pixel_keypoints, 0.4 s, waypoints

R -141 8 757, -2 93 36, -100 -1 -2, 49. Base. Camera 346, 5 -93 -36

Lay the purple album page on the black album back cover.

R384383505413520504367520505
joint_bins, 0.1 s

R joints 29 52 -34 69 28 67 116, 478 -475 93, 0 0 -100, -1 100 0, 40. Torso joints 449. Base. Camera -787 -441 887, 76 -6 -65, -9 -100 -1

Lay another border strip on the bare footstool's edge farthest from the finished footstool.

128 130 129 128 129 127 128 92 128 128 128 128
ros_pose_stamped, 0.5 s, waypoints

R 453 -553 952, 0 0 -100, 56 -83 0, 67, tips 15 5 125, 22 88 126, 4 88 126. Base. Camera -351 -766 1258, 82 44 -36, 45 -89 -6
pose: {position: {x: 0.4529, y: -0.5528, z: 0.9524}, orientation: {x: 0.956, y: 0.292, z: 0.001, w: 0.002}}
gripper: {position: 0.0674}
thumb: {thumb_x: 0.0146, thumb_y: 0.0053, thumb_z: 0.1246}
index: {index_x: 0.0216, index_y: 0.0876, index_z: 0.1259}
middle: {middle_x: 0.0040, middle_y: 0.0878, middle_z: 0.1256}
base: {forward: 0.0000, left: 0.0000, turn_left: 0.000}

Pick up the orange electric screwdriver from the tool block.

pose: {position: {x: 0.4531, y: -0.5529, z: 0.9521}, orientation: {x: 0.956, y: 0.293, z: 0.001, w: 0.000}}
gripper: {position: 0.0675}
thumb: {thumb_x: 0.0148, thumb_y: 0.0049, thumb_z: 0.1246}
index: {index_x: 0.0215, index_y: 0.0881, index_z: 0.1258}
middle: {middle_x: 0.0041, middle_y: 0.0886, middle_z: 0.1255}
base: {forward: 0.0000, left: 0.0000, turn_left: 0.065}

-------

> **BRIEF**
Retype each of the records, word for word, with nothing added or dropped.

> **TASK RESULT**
pixel_keypoints, 0.4 s, waypoints

R -141 8 757, -2 93 36, -100 -1 -2, 49. Base. Camera 346, 5 -93 -36

Lay the purple album page on the black album back cover.

R384383505413520504367520505
joint_bins, 0.1 s

R joints 29 52 -34 69 28 67 116, 478 -475 93, 0 0 -100, -1 100 0, 40. Torso joints 449. Base. Camera -787 -441 887, 76 -6 -65, -9 -100 -1

Lay another border strip on the bare footstool's edge farthest from the finished footstool.

128 130 129 128 129 127 128 92 128 128 128 128
ros_pose_stamped, 0.5 s, waypoints

R 453 -553 952, 0 0 -100, 56 -83 0, 67, tips 15 5 125, 22 88 126, 4 88 126. Base. Camera -351 -766 1258, 82 44 -36, 45 -89 -6
pose: {position: {x: 0.4529, y: -0.5528, z: 0.9524}, orientation: {x: 0.956, y: 0.292, z: 0.001, w: 0.002}}
gripper: {position: 0.0674}
thumb: {thumb_x: 0.0146, thumb_y: 0.0053, thumb_z: 0.1246}
index: {index_x: 0.0216, index_y: 0.0876, index_z: 0.1259}
middle: {middle_x: 0.0040, middle_y: 0.0878, middle_z: 0.1256}
base: {forward: 0.0000, left: 0.0000, turn_left: 0.000}

Pick up the orange electric screwdriver from the tool block.

pose: {position: {x: 0.4531, y: -0.5529, z: 0.9521}, orientation: {x: 0.956, y: 0.293, z: 0.001, w: 0.000}}
gripper: {position: 0.0675}
thumb: {thumb_x: 0.0148, thumb_y: 0.0049, thumb_z: 0.1246}
index: {index_x: 0.0215, index_y: 0.0881, index_z: 0.1258}
middle: {middle_x: 0.0041, middle_y: 0.0886, middle_z: 0.1255}
base: {forward: 0.0000, left: 0.0000, turn_left: 0.065}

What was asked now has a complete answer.